If you have a series of pieces you are showing that are related make sure you only sell them as a group and never individually. This will assure you do not get a sale from someone who cannot afford all pieces or does not have space for your series.

Talk only to people who you think are sure sales and not to people who are browsing or curious. This way when the curious person does make their mind up you wont be on their list of choices.

Talk only to people who might advance your career, buy your art or only talk to people you already know. This will assure that anyone who is interested in your work and doesn’t know you will not be able to buy your work

This is one of the things that bother me the most in all realms of retail sales. A great example is the time I went into purchase a car. At the time I looked as though I was 20 years old, wearing sweat pants and t-shirt. I went into a “luxury car dealership” looking for a used sports car. I was so upset that nobody would even get up to help me or say hi.

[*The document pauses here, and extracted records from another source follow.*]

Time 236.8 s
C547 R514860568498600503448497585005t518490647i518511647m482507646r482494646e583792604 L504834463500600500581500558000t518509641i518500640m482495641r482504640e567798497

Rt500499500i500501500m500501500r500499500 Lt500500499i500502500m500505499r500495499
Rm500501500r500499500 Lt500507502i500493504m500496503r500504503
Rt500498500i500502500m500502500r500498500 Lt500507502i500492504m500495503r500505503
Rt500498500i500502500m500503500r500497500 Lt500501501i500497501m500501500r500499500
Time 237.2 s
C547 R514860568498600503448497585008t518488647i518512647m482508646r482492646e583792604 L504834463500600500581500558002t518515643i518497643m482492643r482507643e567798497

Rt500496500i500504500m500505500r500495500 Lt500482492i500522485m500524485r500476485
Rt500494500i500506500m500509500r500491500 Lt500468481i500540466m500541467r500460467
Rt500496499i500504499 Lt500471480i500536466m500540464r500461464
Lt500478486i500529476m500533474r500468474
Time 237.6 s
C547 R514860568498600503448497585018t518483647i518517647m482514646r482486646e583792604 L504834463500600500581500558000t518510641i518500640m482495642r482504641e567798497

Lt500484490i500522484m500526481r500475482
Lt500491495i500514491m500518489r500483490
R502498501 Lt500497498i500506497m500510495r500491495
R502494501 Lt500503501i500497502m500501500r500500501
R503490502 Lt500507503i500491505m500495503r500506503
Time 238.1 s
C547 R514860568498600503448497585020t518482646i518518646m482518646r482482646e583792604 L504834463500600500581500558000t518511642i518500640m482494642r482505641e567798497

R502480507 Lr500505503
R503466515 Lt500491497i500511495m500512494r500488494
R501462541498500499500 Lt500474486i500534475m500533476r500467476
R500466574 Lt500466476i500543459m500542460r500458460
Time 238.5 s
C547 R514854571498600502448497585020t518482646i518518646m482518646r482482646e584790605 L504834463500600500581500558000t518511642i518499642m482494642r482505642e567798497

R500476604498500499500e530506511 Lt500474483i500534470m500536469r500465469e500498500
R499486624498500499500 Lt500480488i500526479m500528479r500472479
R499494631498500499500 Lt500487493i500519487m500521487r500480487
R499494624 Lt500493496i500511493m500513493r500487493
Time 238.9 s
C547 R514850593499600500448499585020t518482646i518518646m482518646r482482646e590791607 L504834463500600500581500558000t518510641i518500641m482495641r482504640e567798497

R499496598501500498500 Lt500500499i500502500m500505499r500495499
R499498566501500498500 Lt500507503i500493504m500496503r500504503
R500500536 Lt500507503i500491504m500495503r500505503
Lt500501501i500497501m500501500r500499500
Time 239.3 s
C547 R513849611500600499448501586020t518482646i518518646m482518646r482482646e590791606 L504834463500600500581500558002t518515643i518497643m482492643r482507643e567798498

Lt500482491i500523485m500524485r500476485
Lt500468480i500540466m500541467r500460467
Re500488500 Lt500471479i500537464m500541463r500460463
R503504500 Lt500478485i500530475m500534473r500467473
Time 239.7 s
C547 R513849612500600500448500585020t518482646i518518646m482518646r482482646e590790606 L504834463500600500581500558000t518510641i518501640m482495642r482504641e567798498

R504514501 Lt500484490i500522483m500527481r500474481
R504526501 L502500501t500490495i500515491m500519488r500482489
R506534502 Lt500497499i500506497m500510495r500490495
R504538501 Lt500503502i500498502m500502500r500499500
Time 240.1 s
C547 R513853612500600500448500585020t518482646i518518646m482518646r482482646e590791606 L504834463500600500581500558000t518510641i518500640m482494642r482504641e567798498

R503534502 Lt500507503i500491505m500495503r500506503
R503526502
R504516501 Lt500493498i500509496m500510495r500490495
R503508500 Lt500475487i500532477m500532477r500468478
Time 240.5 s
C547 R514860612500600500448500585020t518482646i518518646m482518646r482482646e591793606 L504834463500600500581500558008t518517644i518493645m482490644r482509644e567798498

The one man sitting at his desk looked at me and then back to his paper and said nothing. I went up to him and asked him where I could find a used ABC model car. He told me and pointed saying “they are outside near the back of the building. ” He wouldn’t even get up as he surely assumed I had no money and I was just a waste of time. I left the dealership and went to another dealership wearing the same sweatpants and shirt where I got superior service. Guess where I bought my car?

This long winded example was to prove to you don’t EVER judge a sale potential by their age, race, sex, appearance, etc. And if you are having a bad day you need to put it to the side and deal with your personal problems later.

Be negative and complain a lot. Since nobody wants to hear a negative person ramble and complain a lot as this will help you NOT get a sale. Think of complaints as an equivalent to spraying mace in someone’s eyes. Don’t complain about ANYTHING not matter what. This frame costs too much or that artist doesn’t know what they are talking about or this paint is too expensive are all negative comments.

We all know that the arts can be tough so after a long day at an outdoor exhibition, you have had no sales, your sunburned, tired, annoyed and in the last 15 minutes someone walks in and says hi. Don’t act aloof or negative treat him/her as though they were your first customer.

Act aloof or inaccessible when someone enters your art exhibition space, gallery. Read a book or laugh with your friends when the customer looks as though they need help. This is yet another great way Not to sell you artwork.

Overindulge in the available wine or beer or get stoned/high at your next exhibition/show. This will make it extra fun and challenging to sell you work. Don’t do it.

In every conversation make hints towards or references towards your next upcoming show. This is similar to passing out business cards like candy. This is the biggest mistake you can make. You need to focus on the quality, conversation not on quantity the masses. It is far more productive to hand out three business cards in eight hours after developing a strong conversation and leads then to hand out 300 cards in eight hours.

Try convincing people who have or show little interest in your artwork that they should purchase it just like the street vendors do.

Tell people that your artwork is better and your style is better then other artists because of this and that.

Make people feel inferior by making them feel honoured to hear your superior intellect of art and when someone asks about your art make sure you sound smart by using insider words and new terminology.
Never say anything good about a fellow artist.